ENTRE O ESPETÁCULO SOCIAL E A DECEPÇÃO DO INDIVÍDUO
JANUÁRIO, Sérgio S.
Mestre em Sociologia Política
MEDEIROS, Daniella
Jornalista
Alguns fenômenos se tornaram relevantes para tentarmos perceber o que fazemos e como fazemos nossas vidas a cada dia que passa. Simulações em jogos de futebol, desfechos perturbadores de celebridades artísticas, e as pregações de inocência diante de um conjunto simétrico de delações, provas documentais e intercepções telefônicas – aqui e acolá. E nós no sofá de nossas salas a bradar nosso desencantamento solitário.
Em jogos de futebol atletas tentam demonstrar a realidade infiel, segundo a qual sofreram algum tipo de obstrução ilegal, alguma falta às regras do jogo, algum impedimento indevido. São espetáculos de tentativas para enganar o decisor, o árbitro, o juiz que procura encaminhar o andamento do jogo dentro das regras estabelecidas. E se ocorrer algum erro de avaliação o problema é do árbitro. O narrador aponta que o tal jogador ”não tem nada a ver com isso!” Mas tem; e muito!
O narrador não avalia a conduta moral do falseador, mas o erro de julgamento e quem o cometeu. E os espectadores, imbuídos como justiceiros, asseguram a deficiência do árbitro ou postulam que o erro é parte do jogo em defesa de vantagens à sua equipe. O que lhes une não é a moral [como valor aglutinador de grupos sociais e alimento de boas práticas de modo voluntário], mas a conduta de julgador. Nem a ética [como valor sobre o que deve ser de acordo com regras e posicionamentos claros, codificados em documentos], mas a capacidade de condenar o errático. Na base do “Apontar o dedo”.

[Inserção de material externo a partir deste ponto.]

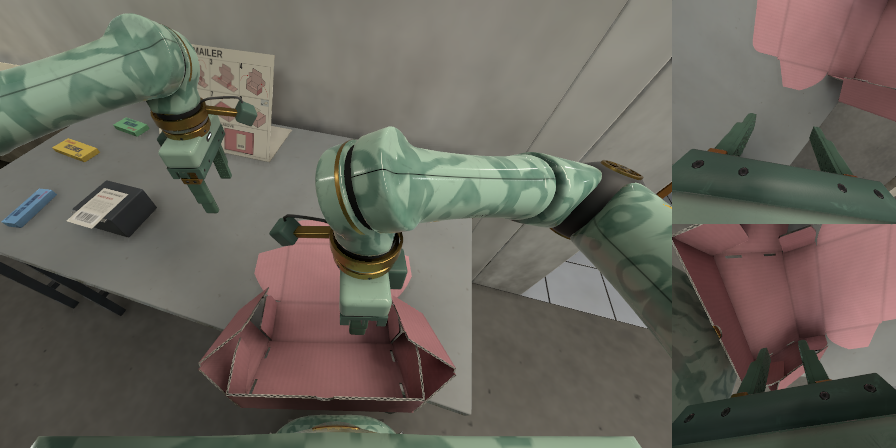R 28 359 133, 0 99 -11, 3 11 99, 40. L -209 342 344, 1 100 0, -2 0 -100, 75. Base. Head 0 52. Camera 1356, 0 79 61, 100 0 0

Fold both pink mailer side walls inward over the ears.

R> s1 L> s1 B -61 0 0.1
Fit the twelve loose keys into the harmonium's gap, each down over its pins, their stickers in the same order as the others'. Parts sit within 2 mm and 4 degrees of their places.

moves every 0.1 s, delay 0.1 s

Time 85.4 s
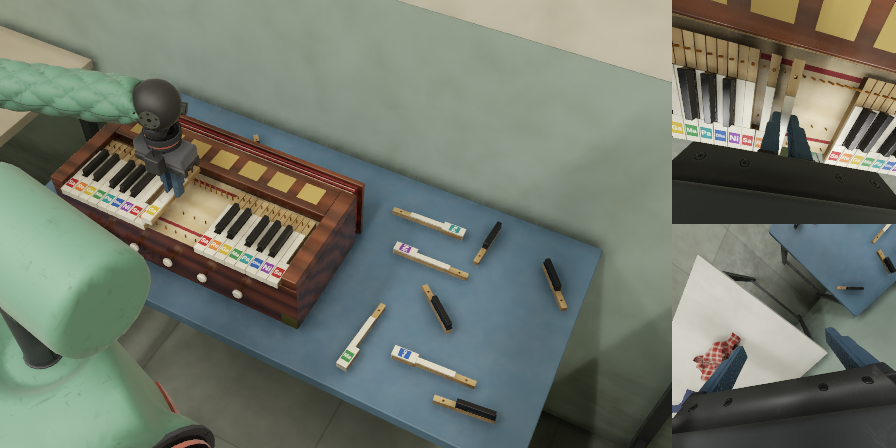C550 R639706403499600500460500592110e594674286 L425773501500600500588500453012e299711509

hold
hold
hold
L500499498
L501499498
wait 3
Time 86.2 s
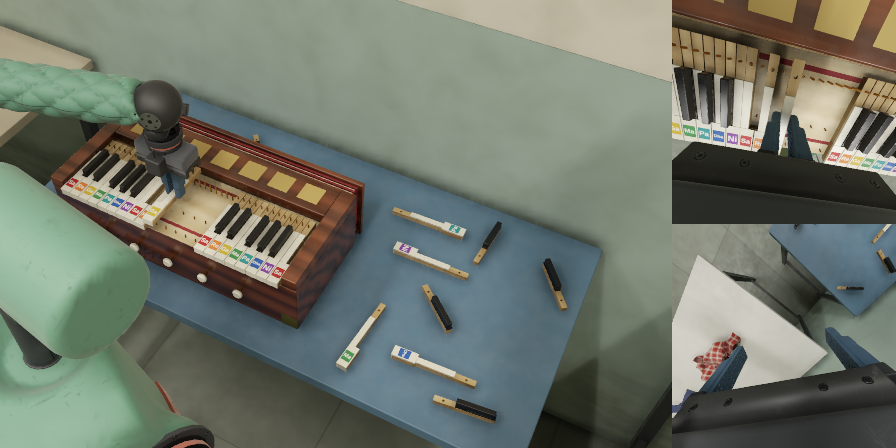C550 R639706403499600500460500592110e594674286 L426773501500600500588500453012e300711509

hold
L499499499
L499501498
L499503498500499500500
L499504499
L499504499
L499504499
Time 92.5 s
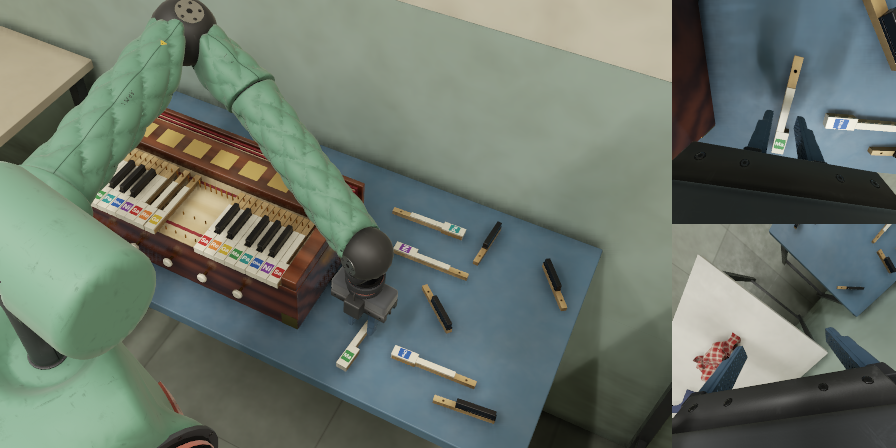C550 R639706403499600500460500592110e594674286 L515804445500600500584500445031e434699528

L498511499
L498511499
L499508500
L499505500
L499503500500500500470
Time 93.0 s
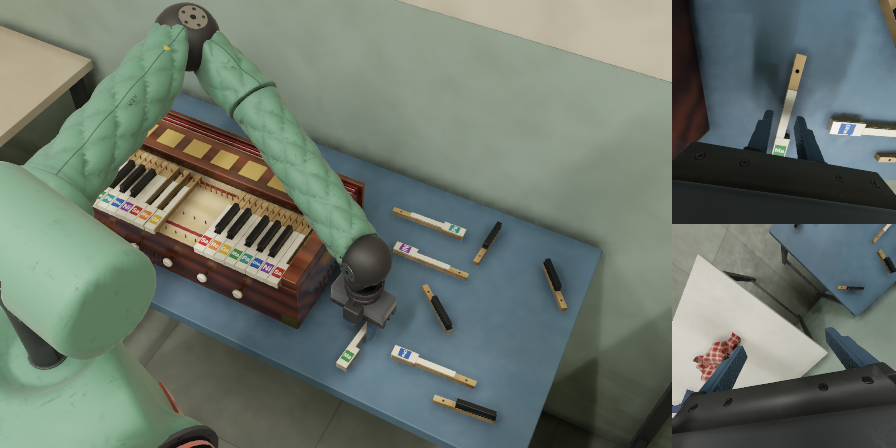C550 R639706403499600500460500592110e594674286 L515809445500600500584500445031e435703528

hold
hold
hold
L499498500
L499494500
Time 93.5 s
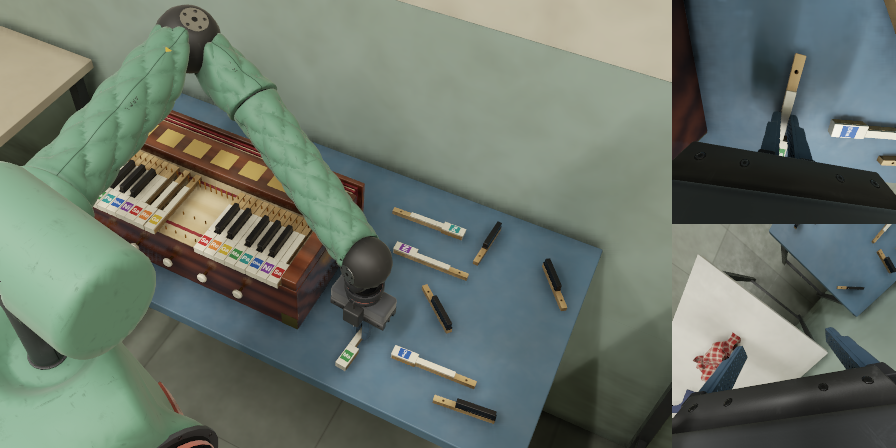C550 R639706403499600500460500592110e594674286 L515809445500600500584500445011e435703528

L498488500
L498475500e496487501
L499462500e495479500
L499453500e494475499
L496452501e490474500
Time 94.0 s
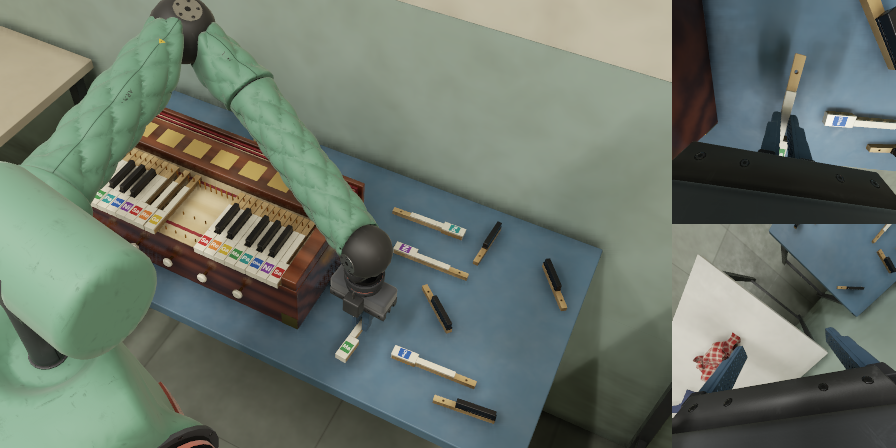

Num outro canto do mundo, mas envolvidos nos mesmos princípios de conduta social, celebridade artística apresenta comportamento indevido, perturbador, desaconselhável. Muitas gravações evocam o erro social – afinal cada um faz o retrato da sociedade como se dela não participasse. Vale o espetáculo da decepção. Não há uma única mão a proteger o desviante. Porém, condenações de todos os tipos aparecem. Não há nada além do se colocar atrás da câmera como se não fosse parte do jogo social. Nasce o julgador decisivo e o narrador espontâneo do comportamento inadequado. Moral e ética não lhes move como prática comum.
Num outro mundo, em qualquer canto, surgem os que ostentam a madeira da inocência. Diante de um conjunto interminável de práticas e atitudes que tendem a se unificar num único acervo comportamental, se declaram inocentes, ou perseguidos porque seriam, antes, heróis. Perdem a dignidade da força de um pedido honesto (ao menos isso!) de desculpas pelo atropelamento da ética e pelo bombardeio da moral. Mais uma vez, em nossos sofás, apontamos o dedo e nos postamos à acusação.
Se queremos que algo mude, precisamos mudar em nós o que outrora nos foi a força comum e o espírito de solidariedade. Aos jogadores de futebol é necessário ensinar que comprometem a conduta moral e que a realidade infiel aos fatos lhes desaprovarão porque não podemos aceitar tal desfecho. Aos que apontam em riste ao ator global, condenando-o (e fim!), cabe devolver o troco que lhe veio errado, obedecer ao pedestre na faixa que lhe dá poder, assumir o sinal vermelho como determinante de seu comportamento, e não jogar lixo na rua porque ela é de todos e não de ninguém. Aos que percebem Sérgio Moro como herói diante do holocausto da moral e da ética política (de políticos e empresários), que possamos assumir seus resultados como parâmetros de nossas condutas e não como superpoderes individuais do Juiz.
Se não podemos mudar nossos valores e comportamentos, permaneceremos como juízes em sofás, como se não estivéssemos incluídos sobre o que julgamos, como portadores de câmeras a gravar o espetáculo, e como senhores de toga a apontar a decepção da existência do comportamento dos indivíduos.
Estamos em atraso com uma Reforma de Estado e as suas formas de estruturar o poder político; estamos demorando para concretizar um Estado de Direito cujo valor de orientação às práticas são as leis [expressão de padrões de ética] e a justiça [expressão de valores morais]; estamos em falta conosco quando não nos utilizamos dos artefatos que nos servem para apontar os erros dos outros. Há muito o que mudar e o movimento que catalisa a mudança é a decepção com os indivíduos ou a desgraça política. Temos os dois.